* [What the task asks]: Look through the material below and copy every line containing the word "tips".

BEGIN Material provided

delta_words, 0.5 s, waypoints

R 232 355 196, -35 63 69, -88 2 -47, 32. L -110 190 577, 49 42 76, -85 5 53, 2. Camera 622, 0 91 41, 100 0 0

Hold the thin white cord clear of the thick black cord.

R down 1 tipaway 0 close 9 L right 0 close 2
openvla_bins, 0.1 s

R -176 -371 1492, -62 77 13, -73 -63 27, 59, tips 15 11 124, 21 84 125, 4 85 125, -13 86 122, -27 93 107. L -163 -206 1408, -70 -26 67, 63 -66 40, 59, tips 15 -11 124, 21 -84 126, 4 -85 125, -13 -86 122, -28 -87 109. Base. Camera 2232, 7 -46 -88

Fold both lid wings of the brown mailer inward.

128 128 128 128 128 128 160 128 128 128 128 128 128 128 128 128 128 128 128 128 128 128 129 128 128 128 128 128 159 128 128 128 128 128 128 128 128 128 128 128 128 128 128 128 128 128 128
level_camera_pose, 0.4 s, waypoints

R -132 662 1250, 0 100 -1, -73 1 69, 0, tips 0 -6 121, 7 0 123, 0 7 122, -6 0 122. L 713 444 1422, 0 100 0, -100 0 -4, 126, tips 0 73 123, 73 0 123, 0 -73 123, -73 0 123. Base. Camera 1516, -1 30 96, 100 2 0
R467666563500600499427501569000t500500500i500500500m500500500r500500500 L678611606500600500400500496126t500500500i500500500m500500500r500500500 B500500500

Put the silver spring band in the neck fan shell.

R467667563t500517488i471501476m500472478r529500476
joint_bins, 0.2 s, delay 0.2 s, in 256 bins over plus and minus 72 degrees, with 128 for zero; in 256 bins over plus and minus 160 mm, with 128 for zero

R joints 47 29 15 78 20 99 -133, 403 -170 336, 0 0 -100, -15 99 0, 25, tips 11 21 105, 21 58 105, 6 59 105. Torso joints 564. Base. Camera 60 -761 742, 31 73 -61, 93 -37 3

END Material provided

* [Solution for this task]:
R -176 -371 1492, -62 77 13, -73 -63 27, 59, tips 15 11 124, 21 84 125, 4 85 125, -13 86 122, -27 93 107. L -163 -206 1408, -70 -26 67, 63 -66 40, 59, tips 15 -11 124, 21 -84 126, 4 -85 125, -13 -86 122, -28 -87 109. Base. Camera 2232, 7 -46 -88
R -132 662 1250, 0 100 -1, -73 1 69, 0, tips 0 -6 121, 7 0 123, 0 7 122, -6 0 122. L 713 444 1422, 0 100 0, -100 0 -4, 126, tips 0 73 123, 73 0 123, 0 -73 123, -73 0 123. Base. Camera 1516, -1 30 96, 100 2 0
R joints 47 29 15 78 20 99 -133, 403 -170 336, 0 0 -100, -15 99 0, 25, tips 11 21 105, 21 58 105, 6 59 105. Torso joints 564. Base. Camera 60 -761 742, 31 73 -61, 93 -37 3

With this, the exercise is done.